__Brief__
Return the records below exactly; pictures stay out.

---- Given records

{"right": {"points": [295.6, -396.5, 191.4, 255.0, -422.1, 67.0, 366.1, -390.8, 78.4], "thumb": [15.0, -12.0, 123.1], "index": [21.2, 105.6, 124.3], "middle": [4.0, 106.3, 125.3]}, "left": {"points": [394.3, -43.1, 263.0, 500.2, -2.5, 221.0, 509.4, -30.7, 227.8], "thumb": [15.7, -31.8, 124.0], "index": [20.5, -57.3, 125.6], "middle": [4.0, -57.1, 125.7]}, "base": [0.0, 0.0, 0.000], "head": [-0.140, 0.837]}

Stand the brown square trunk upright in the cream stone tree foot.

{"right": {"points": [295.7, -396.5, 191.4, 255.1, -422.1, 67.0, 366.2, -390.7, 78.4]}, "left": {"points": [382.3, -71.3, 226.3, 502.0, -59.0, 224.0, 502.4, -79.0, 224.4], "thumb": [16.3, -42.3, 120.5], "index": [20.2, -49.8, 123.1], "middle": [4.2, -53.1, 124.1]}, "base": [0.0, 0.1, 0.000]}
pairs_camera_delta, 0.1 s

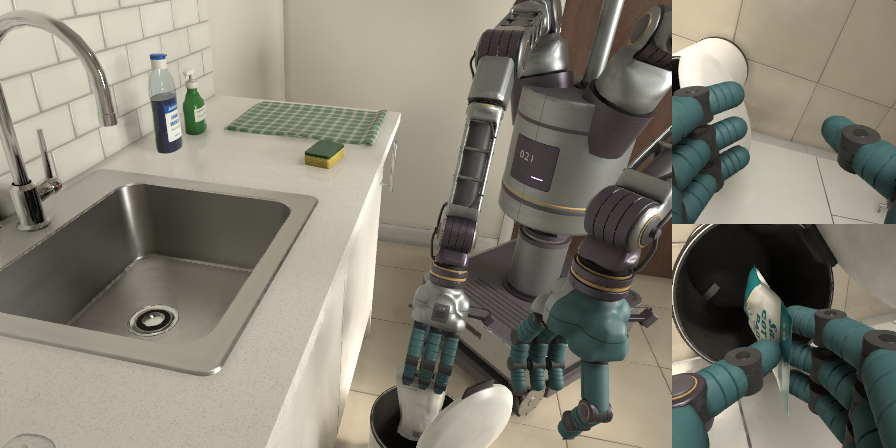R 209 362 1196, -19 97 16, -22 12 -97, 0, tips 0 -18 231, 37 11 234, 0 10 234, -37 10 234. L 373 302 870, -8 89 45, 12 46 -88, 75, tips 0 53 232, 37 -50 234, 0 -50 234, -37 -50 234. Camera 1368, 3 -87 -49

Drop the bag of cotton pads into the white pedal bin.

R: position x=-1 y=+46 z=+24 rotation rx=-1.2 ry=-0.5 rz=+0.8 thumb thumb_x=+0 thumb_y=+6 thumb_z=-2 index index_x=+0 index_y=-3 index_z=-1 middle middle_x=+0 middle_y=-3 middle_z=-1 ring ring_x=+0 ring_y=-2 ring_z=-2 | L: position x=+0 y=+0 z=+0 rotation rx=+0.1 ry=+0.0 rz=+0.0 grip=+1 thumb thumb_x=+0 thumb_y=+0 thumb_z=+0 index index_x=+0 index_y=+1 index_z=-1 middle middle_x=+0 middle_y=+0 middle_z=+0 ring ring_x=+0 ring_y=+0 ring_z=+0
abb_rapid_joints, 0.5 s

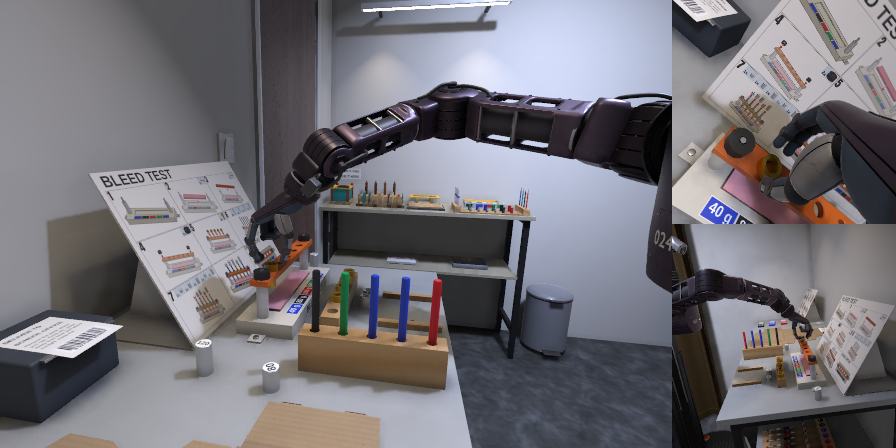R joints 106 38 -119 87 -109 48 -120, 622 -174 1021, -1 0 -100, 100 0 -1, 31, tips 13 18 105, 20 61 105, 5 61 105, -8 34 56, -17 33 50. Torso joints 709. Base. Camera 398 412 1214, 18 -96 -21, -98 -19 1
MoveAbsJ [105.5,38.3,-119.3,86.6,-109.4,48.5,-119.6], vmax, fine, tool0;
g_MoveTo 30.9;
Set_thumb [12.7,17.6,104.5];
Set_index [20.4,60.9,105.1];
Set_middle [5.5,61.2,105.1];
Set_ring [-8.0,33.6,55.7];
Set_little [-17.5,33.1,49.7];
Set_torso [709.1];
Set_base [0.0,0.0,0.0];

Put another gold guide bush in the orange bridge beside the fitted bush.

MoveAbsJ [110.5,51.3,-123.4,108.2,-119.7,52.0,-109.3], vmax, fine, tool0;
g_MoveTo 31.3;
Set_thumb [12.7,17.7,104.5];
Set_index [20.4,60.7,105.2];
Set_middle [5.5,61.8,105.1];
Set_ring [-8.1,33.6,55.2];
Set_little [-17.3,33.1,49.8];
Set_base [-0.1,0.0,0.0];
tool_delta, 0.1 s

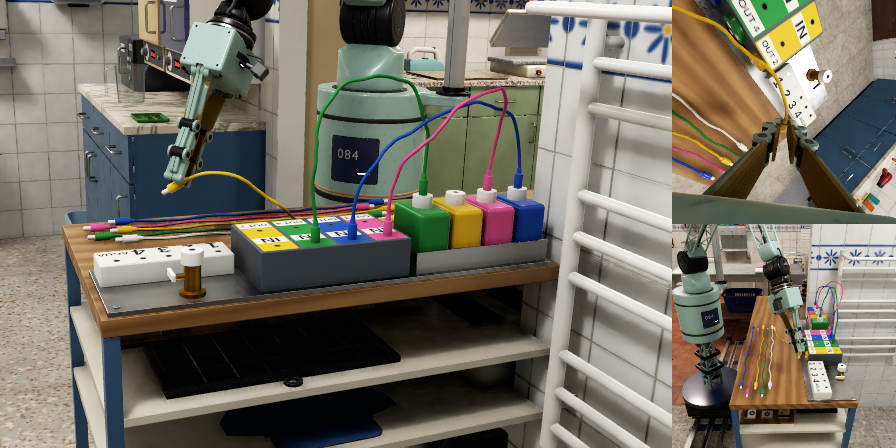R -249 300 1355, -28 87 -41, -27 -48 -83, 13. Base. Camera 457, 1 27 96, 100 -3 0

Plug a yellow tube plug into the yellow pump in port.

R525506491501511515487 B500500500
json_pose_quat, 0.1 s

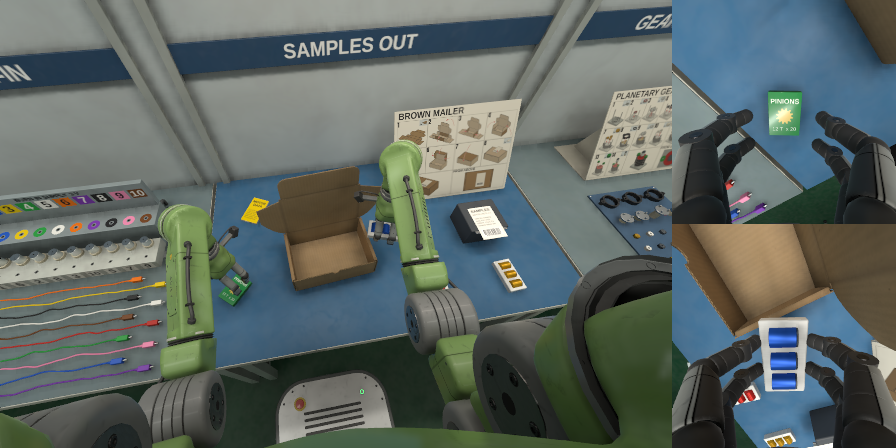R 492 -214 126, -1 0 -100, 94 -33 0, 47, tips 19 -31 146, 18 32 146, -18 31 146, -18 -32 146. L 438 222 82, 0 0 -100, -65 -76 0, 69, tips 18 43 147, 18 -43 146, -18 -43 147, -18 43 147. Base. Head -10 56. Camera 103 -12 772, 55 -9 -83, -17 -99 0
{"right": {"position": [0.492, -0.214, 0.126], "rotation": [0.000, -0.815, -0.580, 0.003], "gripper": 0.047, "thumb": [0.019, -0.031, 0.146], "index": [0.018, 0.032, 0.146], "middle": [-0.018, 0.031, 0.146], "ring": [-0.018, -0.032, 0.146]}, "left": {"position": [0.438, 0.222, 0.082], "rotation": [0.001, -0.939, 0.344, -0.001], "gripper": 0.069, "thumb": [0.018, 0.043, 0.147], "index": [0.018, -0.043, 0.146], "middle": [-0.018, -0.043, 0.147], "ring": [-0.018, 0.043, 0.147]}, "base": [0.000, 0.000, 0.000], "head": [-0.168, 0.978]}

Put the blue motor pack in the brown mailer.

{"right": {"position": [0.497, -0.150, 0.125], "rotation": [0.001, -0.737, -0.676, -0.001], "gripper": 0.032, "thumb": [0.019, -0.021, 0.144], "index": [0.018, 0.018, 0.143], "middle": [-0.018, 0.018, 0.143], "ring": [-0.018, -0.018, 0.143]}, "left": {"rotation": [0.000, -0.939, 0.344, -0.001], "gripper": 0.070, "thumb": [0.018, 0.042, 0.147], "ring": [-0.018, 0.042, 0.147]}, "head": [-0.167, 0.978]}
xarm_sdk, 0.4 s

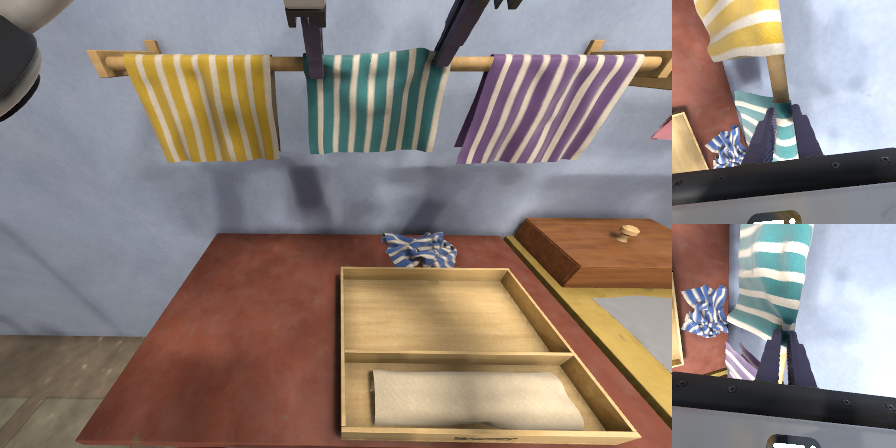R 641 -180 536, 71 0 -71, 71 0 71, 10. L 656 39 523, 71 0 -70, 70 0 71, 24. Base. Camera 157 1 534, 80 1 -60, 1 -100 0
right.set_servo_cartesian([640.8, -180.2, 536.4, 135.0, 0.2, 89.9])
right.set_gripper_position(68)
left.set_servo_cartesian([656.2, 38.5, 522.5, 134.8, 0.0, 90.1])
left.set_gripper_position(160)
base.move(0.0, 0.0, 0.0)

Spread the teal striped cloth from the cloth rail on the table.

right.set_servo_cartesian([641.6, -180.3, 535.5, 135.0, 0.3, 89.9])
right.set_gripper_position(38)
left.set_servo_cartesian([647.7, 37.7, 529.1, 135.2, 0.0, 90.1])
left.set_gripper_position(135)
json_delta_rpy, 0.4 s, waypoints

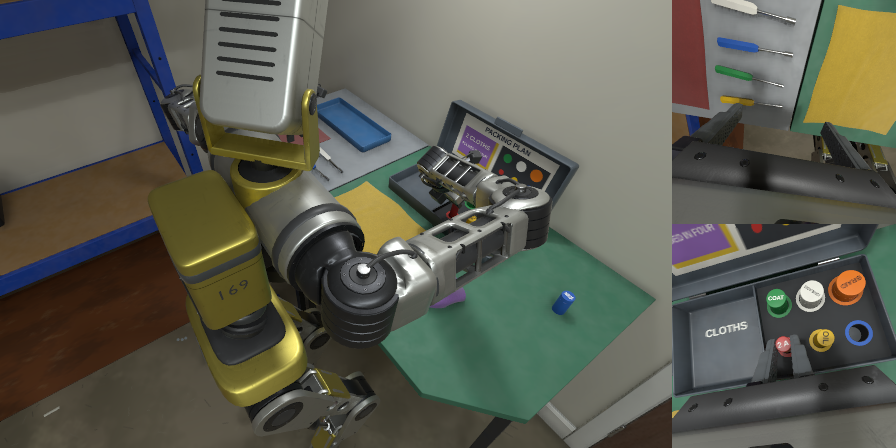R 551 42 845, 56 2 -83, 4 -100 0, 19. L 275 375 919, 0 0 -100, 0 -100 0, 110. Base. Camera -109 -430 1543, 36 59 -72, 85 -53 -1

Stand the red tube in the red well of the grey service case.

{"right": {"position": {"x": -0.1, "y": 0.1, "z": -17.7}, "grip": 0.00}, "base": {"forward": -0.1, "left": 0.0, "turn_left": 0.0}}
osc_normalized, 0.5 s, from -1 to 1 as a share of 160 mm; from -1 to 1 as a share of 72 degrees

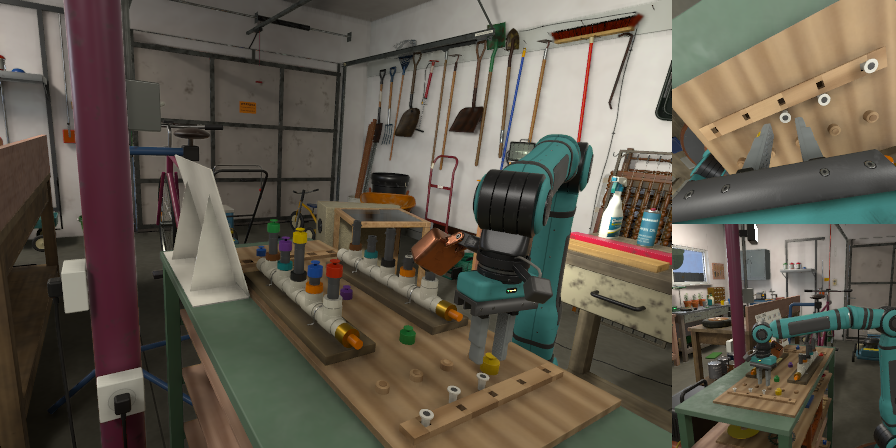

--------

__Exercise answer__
{"right": {"points": [295.6, -396.5, 191.4, 255.0, -422.1, 67.0, 366.1, -390.8, 78.4], "thumb": [15.0, -12.0, 123.1], "index": [21.2, 105.6, 124.3], "middle": [4.0, 106.3, 125.3]}, "left": {"points": [394.3, -43.1, 263.0, 500.2, -2.5, 221.0, 509.4, -30.7, 227.8], "thumb": [15.7, -31.8, 124.0], "index": [20.5, -57.3, 125.6], "middle": [4.0, -57.1, 125.7]}, "base": [0.0, 0.0, 0.000], "head": [-0.140, 0.837]}

Stand the brown square trunk upright in the cream stone tree foot.

{"right": {"points": [295.7, -396.5, 191.4, 255.1, -422.1, 67.0, 366.2, -390.7, 78.4]}, "left": {"points": [382.3, -71.3, 226.3, 502.0, -59.0, 224.0, 502.4, -79.0, 224.4], "thumb": [16.3, -42.3, 120.5], "index": [20.2, -49.8, 123.1], "middle": [4.2, -53.1, 124.1]}, "base": [0.0, 0.1, 0.000]}
pairs_camera_delta, 0.1 s

R 209 362 1196, -19 97 16, -22 12 -97, 0, tips 0 -18 231, 37 11 234, 0 10 234, -37 10 234. L 373 302 870, -8 89 45, 12 46 -88, 75, tips 0 53 232, 37 -50 234, 0 -50 234, -37 -50 234. Camera 1368, 3 -87 -49

Drop the bag of cotton pads into the white pedal bin.

R: position x=-1 y=+46 z=+24 rotation rx=-1.2 ry=-0.5 rz=+0.8 thumb thumb_x=+0 thumb_y=+6 thumb_z=-2 index index_x=+0 index_y=-3 index_z=-1 middle middle_x=+0 middle_y=-3 middle_z=-1 ring ring_x=+0 ring_y=-2 ring_z=-2 | L: position x=+0 y=+0 z=+0 rotation rx=+0.1 ry=+0.0 rz=+0.0 grip=+1 thumb thumb_x=+0 thumb_y=+0 thumb_z=+0 index index_x=+0 index_y=+1 index_z=-1 middle middle_x=+0 middle_y=+0 middle_z=+0 ring ring_x=+0 ring_y=+0 ring_z=+0
abb_rapid_joints, 0.5 s

R joints 106 38 -119 87 -109 48 -120, 622 -174 1021, -1 0 -100, 100 0 -1, 31, tips 13 18 105, 20 61 105, 5 61 105, -8 34 56, -17 33 50. Torso joints 709. Base. Camera 398 412 1214, 18 -96 -21, -98 -19 1
MoveAbsJ [105.5,38.3,-119.3,86.6,-109.4,48.5,-119.6], vmax, fine, tool0;
g_MoveTo 30.9;
Set_thumb [12.7,17.6,104.5];
Set_index [20.4,60.9,105.1];
Set_middle [5.5,61.2,105.1];
Set_ring [-8.0,33.6,55.7];
Set_little [-17.5,33.1,49.7];
Set_torso [709.1];
Set_base [0.0,0.0,0.0];

Put another gold guide bush in the orange bridge beside the fitted bush.

MoveAbsJ [110.5,51.3,-123.4,108.2,-119.7,52.0,-109.3], vmax, fine, tool0;
g_MoveTo 31.3;
Set_thumb [12.7,17.7,104.5];
Set_index [20.4,60.7,105.2];
Set_middle [5.5,61.8,105.1];
Set_ring [-8.1,33.6,55.2];
Set_little [-17.3,33.1,49.8];
Set_base [-0.1,0.0,0.0];
tool_delta, 0.1 s

R -249 300 1355, -28 87 -41, -27 -48 -83, 13. Base. Camera 457, 1 27 96, 100 -3 0

Plug a yellow tube plug into the yellow pump in port.

R525506491501511515487 B500500500
json_pose_quat, 0.1 s

R 492 -214 126, -1 0 -100, 94 -33 0, 47, tips 19 -31 146, 18 32 146, -18 31 146, -18 -32 146. L 438 222 82, 0 0 -100, -65 -76 0, 69, tips 18 43 147, 18 -43 146, -18 -43 147, -18 43 147. Base. Head -10 56. Camera 103 -12 772, 55 -9 -83, -17 -99 0
{"right": {"position": [0.492, -0.214, 0.126], "rotation": [0.000, -0.815, -0.580, 0.003], "gripper": 0.047, "thumb": [0.019, -0.031, 0.146], "index": [0.018, 0.032, 0.146], "middle": [-0.018, 0.031, 0.146], "ring": [-0.018, -0.032, 0.146]}, "left": {"position": [0.438, 0.222, 0.082], "rotation": [0.001, -0.939, 0.344, -0.001], "gripper": 0.069, "thumb": [0.018, 0.043, 0.147], "index": [0.018, -0.043, 0.146], "middle": [-0.018, -0.043, 0.147], "ring": [-0.018, 0.043, 0.147]}, "base": [0.000, 0.000, 0.000], "head": [-0.168, 0.978]}

Put the blue motor pack in the brown mailer.

{"right": {"position": [0.497, -0.150, 0.125], "rotation": [0.001, -0.737, -0.676, -0.001], "gripper": 0.032, "thumb": [0.019, -0.021, 0.144], "index": [0.018, 0.018, 0.143], "middle": [-0.018, 0.018, 0.143], "ring": [-0.018, -0.018, 0.143]}, "left": {"rotation": [0.000, -0.939, 0.344, -0.001], "gripper": 0.070, "thumb": [0.018, 0.042, 0.147], "ring": [-0.018, 0.042, 0.147]}, "head": [-0.167, 0.978]}
xarm_sdk, 0.4 s

R 641 -180 536, 71 0 -71, 71 0 71, 10. L 656 39 523, 71 0 -70, 70 0 71, 24. Base. Camera 157 1 534, 80 1 -60, 1 -100 0
right.set_servo_cartesian([640.8, -180.2, 536.4, 135.0, 0.2, 89.9])
right.set_gripper_position(68)
left.set_servo_cartesian([656.2, 38.5, 522.5, 134.8, 0.0, 90.1])
left.set_gripper_position(160)
base.move(0.0, 0.0, 0.0)

Spread the teal striped cloth from the cloth rail on the table.

right.set_servo_cartesian([641.6, -180.3, 535.5, 135.0, 0.3, 89.9])
right.set_gripper_position(38)
left.set_servo_cartesian([647.7, 37.7, 529.1, 135.2, 0.0, 90.1])
left.set_gripper_position(135)
json_delta_rpy, 0.4 s, waypoints

R 551 42 845, 56 2 -83, 4 -100 0, 19. L 275 375 919, 0 0 -100, 0 -100 0, 110. Base. Camera -109 -430 1543, 36 59 -72, 85 -53 -1

Stand the red tube in the red well of the grey service case.

{"right": {"position": {"x": -0.1, "y": 0.1, "z": -17.7}, "grip": 0.00}, "base": {"forward": -0.1, "left": 0.0, "turn_left": 0.0}}
osc_normalized, 0.5 s, from -1 to 1 as a share of 160 mm; from -1 to 1 as a share of 72 degrees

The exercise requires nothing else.